Monday, October 03, 2005

Shiro


Okay, some good friends took me to Shiro in South Pasadena for dinner for my birthday. It's French Japanese. Shiro is always at the stove, that's why the food is always good. Shiro has the reputation for the best catfish dish on the planet. In fact, people order it so often, he's actually sick of doing it. He tried taking it off the menu once and brought it back almost immediately because of the protests. The catfish, I must report, is really that good. I don't even like catfish that much, but his version is crazy crazy good. The fish has slits cut into it and thin slices of ginger is slipped into the incisions. Then it is lightly floured and fried to a perfect crisp. It's a big fish. Maybe four pound. The meat is perfectly light and crunchy on the outside and the flesh inside is perfectly tender and moist, redolent of carmelized ginger. There is a light ponzu soy sauce and fresh cilantro on top. It smells roughly like great southern fried chicken. It is so good, I don't know why it took me so long to try it. There is none of that muddy mushy taste that catfish sometimes has. Shiro's catfish is an elevated culinary experience. Simple and perfect. The service is wonderful. Other food there is also great, but the catfish really is transcendent.

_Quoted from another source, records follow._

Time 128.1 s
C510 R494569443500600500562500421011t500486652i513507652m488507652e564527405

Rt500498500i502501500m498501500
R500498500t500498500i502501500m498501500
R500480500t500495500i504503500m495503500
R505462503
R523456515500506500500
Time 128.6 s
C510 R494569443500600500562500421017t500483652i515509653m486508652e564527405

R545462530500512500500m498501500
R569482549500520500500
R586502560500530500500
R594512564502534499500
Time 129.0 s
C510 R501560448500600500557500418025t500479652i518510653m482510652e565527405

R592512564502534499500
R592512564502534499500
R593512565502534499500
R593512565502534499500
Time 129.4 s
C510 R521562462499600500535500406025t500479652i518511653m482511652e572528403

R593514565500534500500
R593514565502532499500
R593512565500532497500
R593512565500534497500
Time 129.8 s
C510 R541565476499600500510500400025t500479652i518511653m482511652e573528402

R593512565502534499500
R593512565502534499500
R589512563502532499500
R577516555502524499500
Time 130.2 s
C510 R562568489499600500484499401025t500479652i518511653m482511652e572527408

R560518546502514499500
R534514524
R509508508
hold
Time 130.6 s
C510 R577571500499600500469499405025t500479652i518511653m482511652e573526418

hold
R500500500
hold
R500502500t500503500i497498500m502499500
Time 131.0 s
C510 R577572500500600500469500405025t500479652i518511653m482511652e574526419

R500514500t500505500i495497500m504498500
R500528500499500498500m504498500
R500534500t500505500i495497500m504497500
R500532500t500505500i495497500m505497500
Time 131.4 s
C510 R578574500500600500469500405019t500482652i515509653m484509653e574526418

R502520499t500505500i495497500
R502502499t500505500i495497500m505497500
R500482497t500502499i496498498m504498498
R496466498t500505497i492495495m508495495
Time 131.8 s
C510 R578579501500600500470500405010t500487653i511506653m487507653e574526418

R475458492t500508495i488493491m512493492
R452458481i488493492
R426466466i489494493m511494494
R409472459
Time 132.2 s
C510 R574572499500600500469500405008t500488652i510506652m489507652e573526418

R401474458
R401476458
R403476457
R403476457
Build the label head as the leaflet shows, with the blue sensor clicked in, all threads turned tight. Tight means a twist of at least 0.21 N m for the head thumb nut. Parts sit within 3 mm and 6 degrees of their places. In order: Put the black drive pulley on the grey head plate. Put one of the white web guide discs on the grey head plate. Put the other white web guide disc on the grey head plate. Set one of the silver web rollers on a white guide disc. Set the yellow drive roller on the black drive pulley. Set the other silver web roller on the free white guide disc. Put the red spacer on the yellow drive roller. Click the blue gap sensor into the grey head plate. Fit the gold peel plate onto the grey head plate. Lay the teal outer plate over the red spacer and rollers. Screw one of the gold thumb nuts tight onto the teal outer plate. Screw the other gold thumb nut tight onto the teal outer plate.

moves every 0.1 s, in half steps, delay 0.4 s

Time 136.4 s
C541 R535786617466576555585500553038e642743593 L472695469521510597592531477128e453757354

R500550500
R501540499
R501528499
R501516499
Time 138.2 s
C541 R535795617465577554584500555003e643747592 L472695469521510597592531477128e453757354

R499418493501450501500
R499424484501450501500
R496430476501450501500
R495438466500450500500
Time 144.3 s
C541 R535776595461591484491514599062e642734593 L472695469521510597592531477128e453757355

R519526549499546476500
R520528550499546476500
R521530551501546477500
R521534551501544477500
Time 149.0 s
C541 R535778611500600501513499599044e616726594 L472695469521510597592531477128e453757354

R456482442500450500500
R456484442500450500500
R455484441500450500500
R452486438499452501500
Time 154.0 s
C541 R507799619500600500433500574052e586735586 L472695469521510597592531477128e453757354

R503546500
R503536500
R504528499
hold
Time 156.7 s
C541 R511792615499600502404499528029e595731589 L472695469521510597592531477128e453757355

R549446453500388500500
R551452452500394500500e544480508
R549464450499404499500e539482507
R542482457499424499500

Oh, other good eats right now...Europane has a couple of great new items. First is the cranberry/currant bread. It is cooked in a round cake pan. A solid wedge of the bread is chewy like Sumi's ciabbata, and there is a light crispiness on the outside. Each wedge must contain a cup or two of cranberry and currant. It's tart, moist chewy and satisfying. Also great is the almond cake. It's a low thing, only about 3/4 to an inch thick. The cake part is like a lightly sweet bread. The topping is slivered almonds, a little granulated sugar and a syrupy orange water scented glaze. The combination is remarkable--nutty, crunchy, floral, sticky, chewy. The complexity catches you off guard just a little bit and it's not super sweet and goes perfectly with green tea.
And lastly, Sumi, who attended a big bread making conference in San Francisco recently, as if her bread wasn't already great, has come back with something new. It's a farmer's loaf. It is a loaf full of nutty grains. It is so hearty and dense--it's almost meaty. It would be an incredible sandwich bread. Rare roast beef, turkey, even a rustic pate would all be a lovely complement to this muscular bread. Oh, lamb would be lights out. The big flavor of the bread would hold up to any of the grassiness of the lamb. With a little arugula and a coarse mustard...oh my.

Saturday, October 01, 2005

Arty Fingerboredom


So, I'm including this image in the show. It's going to be 30X40. Don't mind the blue tape that is holding the board to my fingers. Don't spoil the illusion!